I have a dataframe in scala that looks like this
df.show
+---+-----+-------------------+--------+------------------+--------+------+------------+-------------+
| id|group| normalized_amount|query_id| y| y1|group1|groupIndexed| groupEncoded|
+---+-----+-------------------+--------+------------------+--------+------+------------+-------------+
| 1| B| 0.22874172014806| 1| 0.317739988492575| 0| B| 1.0|(2,[1],[1.0])|
| 2| A| -1.42432215217563| 2| -1.32008967486074| 0| C| 0.0|(2,[0],[1.0])|
| 3| B| -2.03644548423379| 3| -1.65740392834359| 0| B| 1.0|(2,[1],[1.0])|
| 4| B| 0.425753803902096| 4|-0.127591370989296| 0| C| 0.0|(2,[0],[1.0])|
| 5| A| 0.521050829955076| 5| 0.824285664580579| 1| A| 2.0| (2,[],[])|
| 6| A|-0.0416682439998418| 6| 0.321350404322885| 1| C| 0.0|(2,[0],[1.0])|
| 7| A| -1.2787327462978| 7| -0.88099379032367| 0| A| 2.0| (2,[],[])|
| 8| A| 0.431780409975322| 8| 0.575249966796747| 1| C| 0.0|(2,[0],[1.0])|
And I'm performing a linear regression of y
on group1
(a categorical variable of 3 categories) and normalized_amount
(a continuous variable) as follows
var assembler = new VectorAssembler().setInputCols(Array("groupEncoded", "normalized_amount")).setOutputCol("features")

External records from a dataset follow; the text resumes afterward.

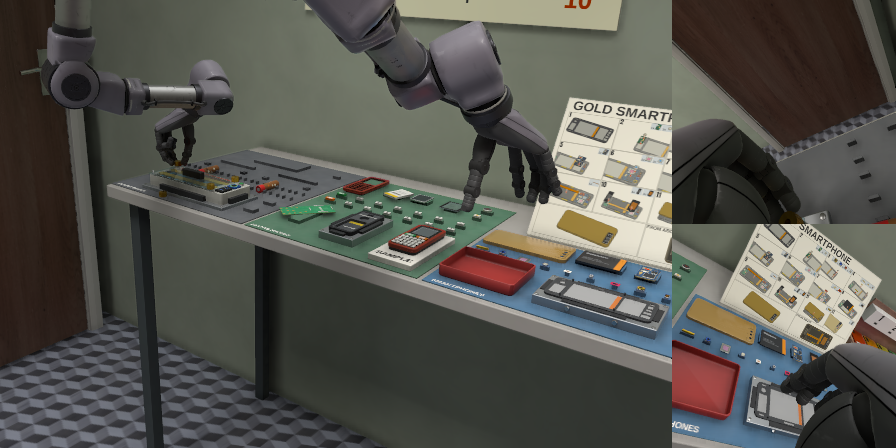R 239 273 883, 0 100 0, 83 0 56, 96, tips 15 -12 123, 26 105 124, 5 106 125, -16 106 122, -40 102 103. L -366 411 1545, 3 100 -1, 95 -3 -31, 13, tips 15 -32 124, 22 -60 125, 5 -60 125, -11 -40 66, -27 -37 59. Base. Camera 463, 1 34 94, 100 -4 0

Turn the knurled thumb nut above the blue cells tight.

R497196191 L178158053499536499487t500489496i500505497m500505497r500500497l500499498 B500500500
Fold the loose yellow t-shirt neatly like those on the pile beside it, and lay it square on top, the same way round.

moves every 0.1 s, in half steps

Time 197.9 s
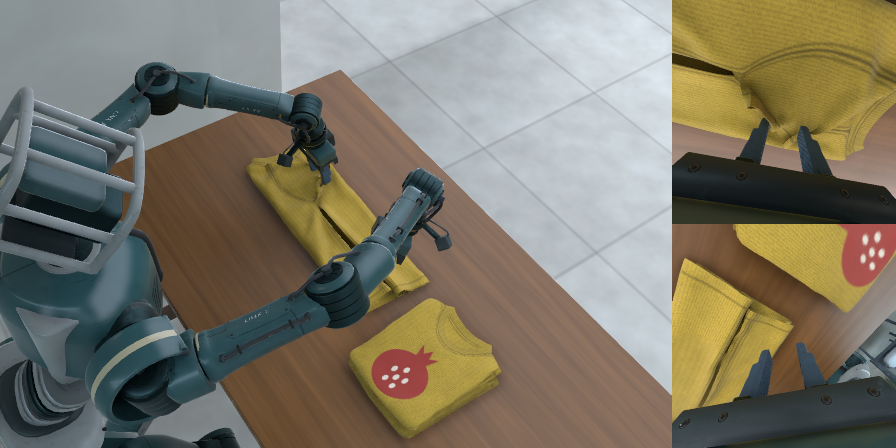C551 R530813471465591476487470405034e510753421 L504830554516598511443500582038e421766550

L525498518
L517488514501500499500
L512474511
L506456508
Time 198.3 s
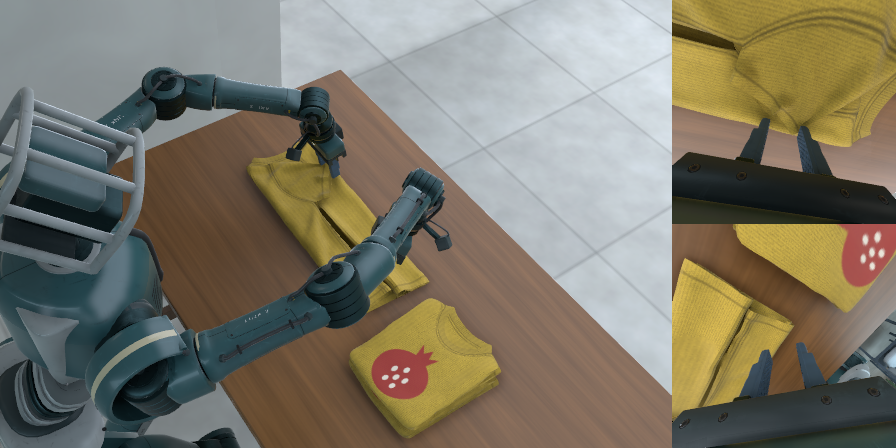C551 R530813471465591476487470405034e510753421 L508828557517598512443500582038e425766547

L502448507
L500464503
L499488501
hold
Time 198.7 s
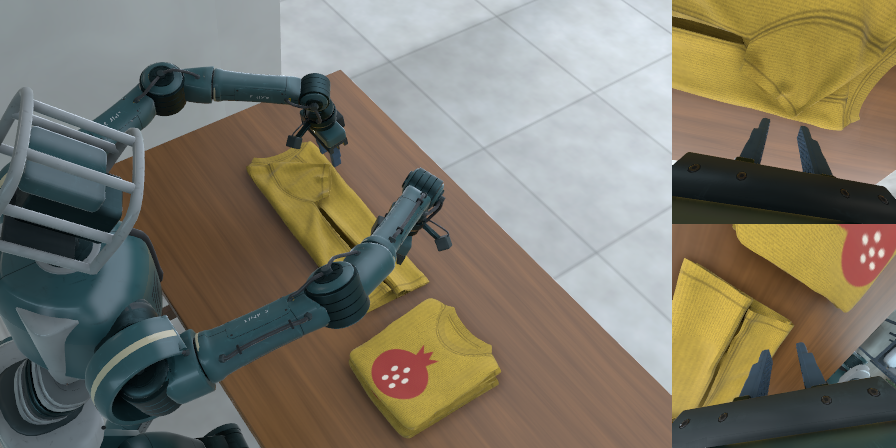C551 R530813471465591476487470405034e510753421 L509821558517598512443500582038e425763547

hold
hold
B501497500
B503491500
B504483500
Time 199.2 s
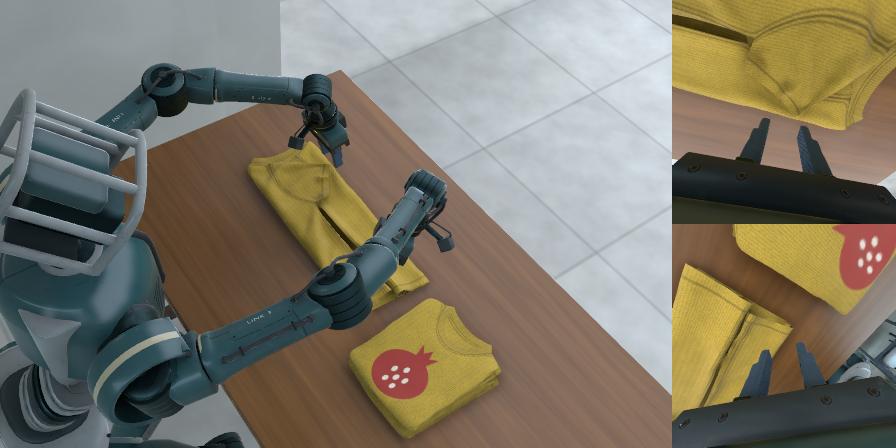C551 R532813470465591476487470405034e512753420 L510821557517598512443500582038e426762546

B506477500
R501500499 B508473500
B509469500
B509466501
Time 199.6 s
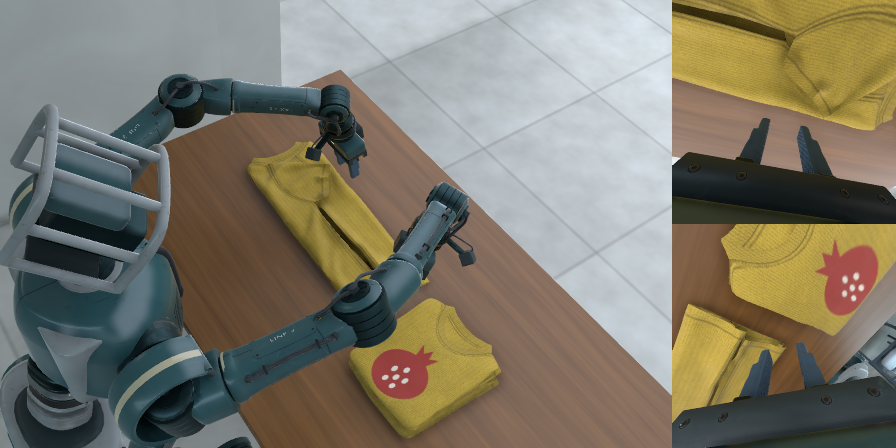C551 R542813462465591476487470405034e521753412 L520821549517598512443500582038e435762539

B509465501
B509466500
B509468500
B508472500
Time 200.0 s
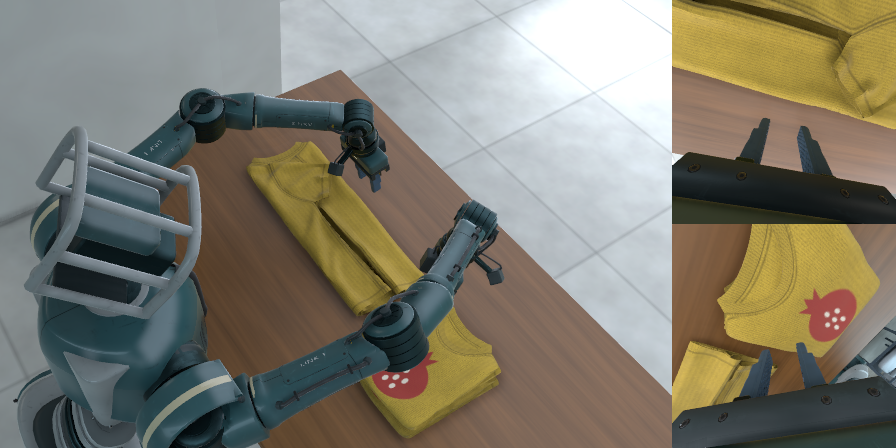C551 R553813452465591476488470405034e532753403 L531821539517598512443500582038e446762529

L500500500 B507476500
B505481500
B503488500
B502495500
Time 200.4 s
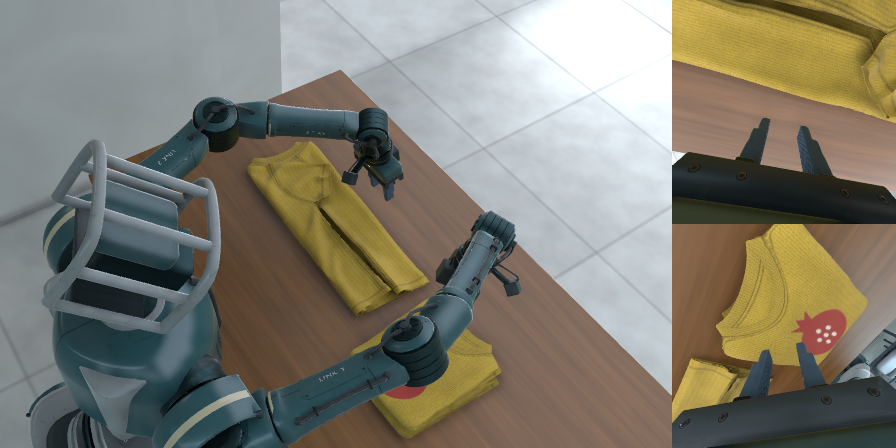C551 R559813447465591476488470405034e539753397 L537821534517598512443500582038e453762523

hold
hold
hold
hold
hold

val dfFeatures = assembler.transform(df)
var lr = new LinearRegression()
var lrModel = lr.fit(dfFeatures)
var lrPrediction = lrModel.transform(dfFeatures)
I can access coefficients and standard errors as follows
lmModel.intercept
lrModel.coefficients //model coefficient estimates (not intercept)
lrModel.summary.coefficientStandardErrors //standard error of intercept and coefficients, not sure in which order
My questions are
I've seen some answers to similar questions, but they are all in pyspark and not in scala, and I'm only using scala
With a dataframe as your transformed df, that includes the prediction, and LogisticRegressionModel, you can access to the attributes of the VectorAssembler field. This code from databricks, I slightly adapted it for a LogisticRegressionModel instead of Pipeline. Note that you can choose if you want intercept estimation or not:
val lrToFit : LinearRegression = ???
lrToFit.setFitIntercept(false)
// With this dataframe as your transformed df that includes the prediction
val df: DataFrame = ???
val lr : LogisticRegressionModel = ???
val schema = df.schema
// Using the schema, the attributes of the Vector Assembler(features) can be extracted
val features = AttributeGroup.fromStructField(schema(lr.getFeaturesCol)).attributes.get.map(_.name.get)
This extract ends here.